How can PRC1 antibodies be utilized to investigate the relationship between cytokinesis defects and cancer progression?

PRC1 antibodies can be instrumental in establishing the mechanistic links between cytokinesis abnormalities and cancer progression through this multi-dimensional research approach:

• Tumor sample analysis protocol:

  • Comparative tissue microarray analysis using PRC1 antibodies (1:50-1:500 dilution)

  • Correlation of PRC1 expression levels with clinical parameters (tumor grade, stage, patient outcomes)

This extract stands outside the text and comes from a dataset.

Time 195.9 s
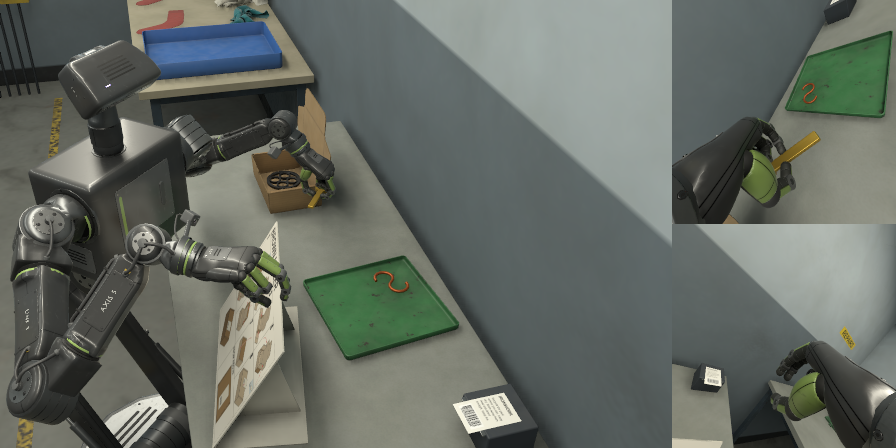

  • Multivariate analysis to establish PRC1 as an independent prognostic factor

  • Research evidence: PRC1 acts as an oncogene promoting bladder cancer cell proliferation, inhibiting apoptosis, and driving carcinogenic progression

• Cell-based mechanistic studies:

  • Generate stable cell lines with inducible PRC1 overexpression or depletion

  • Track cytokinesis completion rates using time-lapse microscopy

  • Quantify multinucleation as a marker of cytokinesis failure

  • Assess genomic instability markers (micronuclei, aneuploidy)

  • Documented finding: PRC1 depletion leads to failed cytokinesis without affecting nuclear division

• Molecular pathways investigation:

  • Analyze PRC1's interactions with oncogenic signaling pathways using co-immunoprecipitation

  • Study phosphorylation status using phospho-specific antibodies

  • Investigate cross-talk with cell cycle regulators (cyclins, CDKs)

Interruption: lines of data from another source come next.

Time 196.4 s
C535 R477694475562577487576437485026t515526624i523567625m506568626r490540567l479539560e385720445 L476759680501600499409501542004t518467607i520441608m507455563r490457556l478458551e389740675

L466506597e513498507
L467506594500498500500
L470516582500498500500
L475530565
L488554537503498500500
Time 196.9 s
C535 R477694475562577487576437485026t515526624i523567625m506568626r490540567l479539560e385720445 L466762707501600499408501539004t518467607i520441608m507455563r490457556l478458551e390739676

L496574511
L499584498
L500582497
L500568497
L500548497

  • Research shows: PRC1 serves as a substrate for cyclin-dependent kinases, including Cdc2 and Cdk2

• In vivo tumor models assessment:

  • Generate xenograft models with PRC1-modulated cancer cells

  • Monitor tumor growth, invasion, and metastasis

  • Perform immunohistochemical analysis of tumor sections

  • Correlate cytokinesis defects with metastatic potential

This approach can reveal how dysregulation of PRC1, a key regulator of cytokinesis, contributes to genomic instability—a hallmark of cancer that drives tumor progression and therapeutic resistance.

What are the methodological considerations for investigating PRC1 post-translational modifications in different cellular contexts?

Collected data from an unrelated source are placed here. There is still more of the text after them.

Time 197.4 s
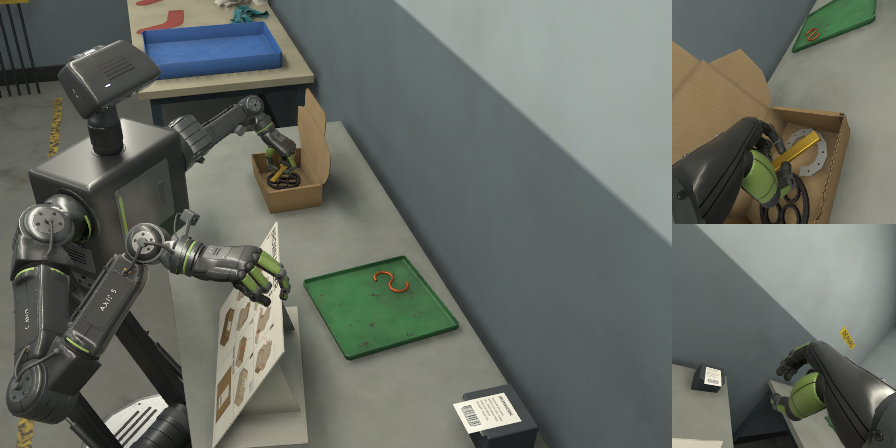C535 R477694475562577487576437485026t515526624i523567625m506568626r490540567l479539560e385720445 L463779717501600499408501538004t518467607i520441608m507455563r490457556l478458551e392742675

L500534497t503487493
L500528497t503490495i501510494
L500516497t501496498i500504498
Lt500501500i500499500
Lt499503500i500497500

When investigating PRC1 post-translational modifications across cellular contexts, implement these methodological considerations:

• Modification-specific detection strategies:

  • Phosphorylation analysis: Use phospho-specific antibodies (e.g., anti-PRC1 phospho-Thr-481)

  • Site-directed mutagenesis: Generate phospho-mimetic (Thr→Glu) or phospho-deficient (Thr→Ala) mutants

  • Validation approach: Treatment with phosphatases (Cdc14A or CIAP) to confirm specificity

  • Experimental evidence shows that α-PRC1P specifically recognizes Cdk-phosphorylated PRC1 but not phosphatase-treated PRC1

• Cell cycle-dependent modification analysis:

  • Synchronization protocols: Double thymidine block or nocodazole arrest

  • Time-course studies: Sample collection at defined cell cycle stages

  • Validated finding: Unphosphorylated PRC1 forms oligomers via its N-terminal domain, while Cdk phosphorylation negatively affects oligomer formation

• Tissue-specific modification patterns:

  • Compare modification patterns across:

    • Primary cells vs. cell lines

    • Normal vs. cancer tissues

    • Different stem cell populations

  • Technical approach: Parallel immunoprecipitation followed by mass spectrometry

• Functional consequences assessment:

  • Structure-function analysis using modified vs. unmodified PRC1

  • Microtubule binding assays with recombinant proteins

  • Rescue experiments with phospho-mimetic or phospho-deficient mutants

  • Research has demonstrated that expression of EYFP-PRC1ΔC in cells lacking endogenous PRC1 rescues mitotic and cytokinetic defects

This methodological framework has revealed that phosphorylation status critically regulates PRC1 function by modulating its oligomeric state, which directly affects its ability to bundle microtubules during different cell cycle phases.